A pressão para corresponder às expectativas ganhou ainda mais força com as redes sociais. Perfis cuidadosamente construídos, padrões de sucesso e estilos de vida idealizados criam uma sensação constante de comparação e alimentam o medo de ficar de fora, fenômeno conhecido como FOMO (Fear of Missing Out).

"Quando passamos tempo demais olhando para a vida dos outros, corremos o risco de começar a copiar não apenas comportamentos, mas também desejos, opiniões e até sonhos que talvez nunca tenham sido nossos", levanta Betto.

No ambiente corporativo, esse movimento também aparece com frequência. Profissionais sentem que precisam demonstrar produtividade constante, esconder inseguranças e manter uma postura impecável para serem reconhecidos.

"Existe uma crença de que demonstrar vulnerabilidade é sinal de fraqueza. Assim, muitas pessoas vestem uma armadura emocional para parecerem sempre fortes, competentes e inabaláveis. O problema é que, quanto mais tempo usamos essa armadura, mais difícil fica lembrar quem existe por baixo dela", afirma.

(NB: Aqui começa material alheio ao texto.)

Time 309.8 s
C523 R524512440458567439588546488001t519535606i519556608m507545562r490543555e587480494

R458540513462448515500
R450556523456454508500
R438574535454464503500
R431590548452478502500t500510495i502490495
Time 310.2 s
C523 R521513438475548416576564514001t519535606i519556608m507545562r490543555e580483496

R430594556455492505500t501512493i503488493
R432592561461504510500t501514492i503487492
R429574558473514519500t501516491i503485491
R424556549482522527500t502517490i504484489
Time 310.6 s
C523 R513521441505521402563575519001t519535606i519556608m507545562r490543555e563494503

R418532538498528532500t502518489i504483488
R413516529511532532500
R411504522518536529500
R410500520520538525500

5 sinais de que você pode estar perdendo sua identidade

1. Você muda de opinião dependendo de quem está por perto

Se você costuma concordar com tudo apenas para evitar conflitos ou conquistar aprovação, vale a pena refletir. Adaptar a forma de comunicar é diferente de abrir mão dos próprios valores. "A adaptação é saudável. O problema começa quando você deixa de expressar quem é apenas por medo da rejeição", explica Betto.

2. Sua autoestima depende da aprovação dos outros

Curtidas, elogios, reconhecimento profissional ou validação do parceiro passam a determinar seu bem-estar. "Quando a validação vem sempre de fora, a pessoa perde a referência interna sobre seu próprio valor", aponta o especialista.

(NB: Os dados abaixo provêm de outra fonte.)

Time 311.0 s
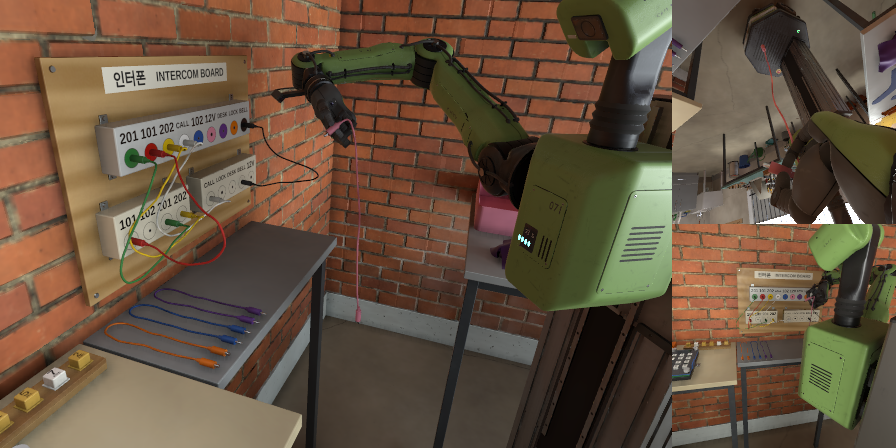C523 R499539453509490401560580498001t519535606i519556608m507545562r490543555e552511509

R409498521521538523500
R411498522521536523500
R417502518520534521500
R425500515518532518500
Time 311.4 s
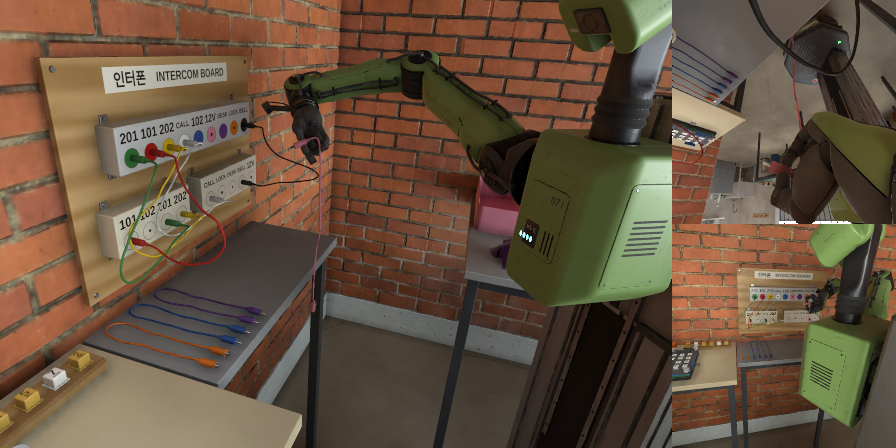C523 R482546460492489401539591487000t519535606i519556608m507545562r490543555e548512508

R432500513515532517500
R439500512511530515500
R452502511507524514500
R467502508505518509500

3. Você já não sabe mais do que realmente gosta

Após anos tentando agradar familiares, parceiros ou colegas de trabalho, algumas pessoas têm dificuldade para responder perguntas simples: qual é meu hobby? O que eu realmente gosto de fazer? Quais sonhos ainda são meus?

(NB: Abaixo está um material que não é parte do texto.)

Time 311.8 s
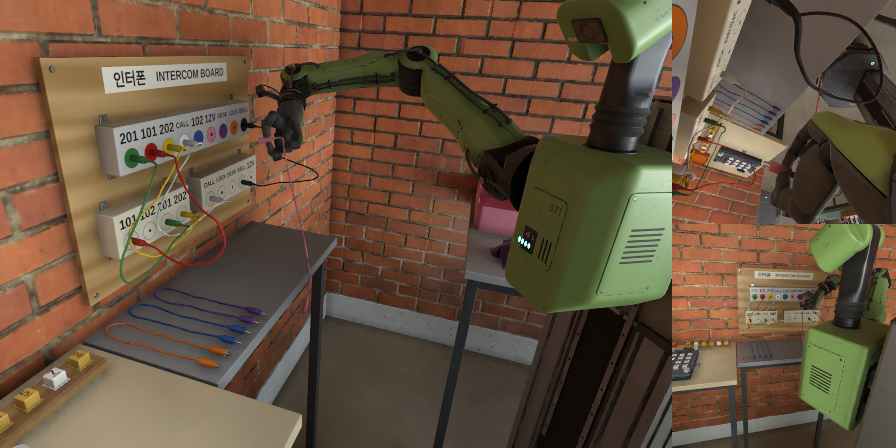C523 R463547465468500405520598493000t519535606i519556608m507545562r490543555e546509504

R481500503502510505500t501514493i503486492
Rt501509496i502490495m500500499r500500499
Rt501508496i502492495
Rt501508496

"É muito comum atender pessoas que, após o fim de um relacionamento ou uma grande mudança profissional, percebem que viveram durante anos em função das expectativas do outro."

4. Você nunca demonstra fragilidade

No trabalho, nas redes sociais e até dentro de casa, existe uma necessidade constante de parecer forte, bem-sucedido e emocionalmente estável. "Quem acredita que precisa ser perfeito o tempo todo acaba vivendo um personagem. E personagens não conseguem estabelecer conexões verdadeiras."

5. Mesmo conquistando objetivos, você sente um vazio constante

Esse costuma ser um dos sinais mais importantes. A pessoa alcança metas, recebe reconhecimento e faz tudo o que acreditava que deveria fazer, mas continua com a sensação de que algo está faltando. "Quando a vida inteira é construída para atender expectativas externas, até as conquistas podem parecer vazias, porque pertencem ao personagem, não à pessoa."

Para Betto Alves, recuperar a própria identidade não significa abandonar responsabilidades ou deixar de se adaptar aos diferentes ambientes. Significa voltar a reconhecer os próprios valores, limites e desejos antes que eles sejam completamente substituídos pelas expectativas externas.

"O maior risco não é interpretar diferentes papéis ao longo da vida. O maior risco é esquecer quem você é quando o palco esvazia, as telas se desligam e não há mais ninguém para impressionar", finaliza.

 

Betto Alves - neurocientista, psicanalista clínico e sexólogo. Mestre em Administração, com pesquisa sobre Inteligência Emocional, atua há mais de 20 anos com comportamento humano, liderança e desenvolvimento de pessoas. É professor universitário na PUC Paraná e na ESPM, além de ministrar palestras, cursos e mentorias para empresas e cooperativas em todo o Brasil.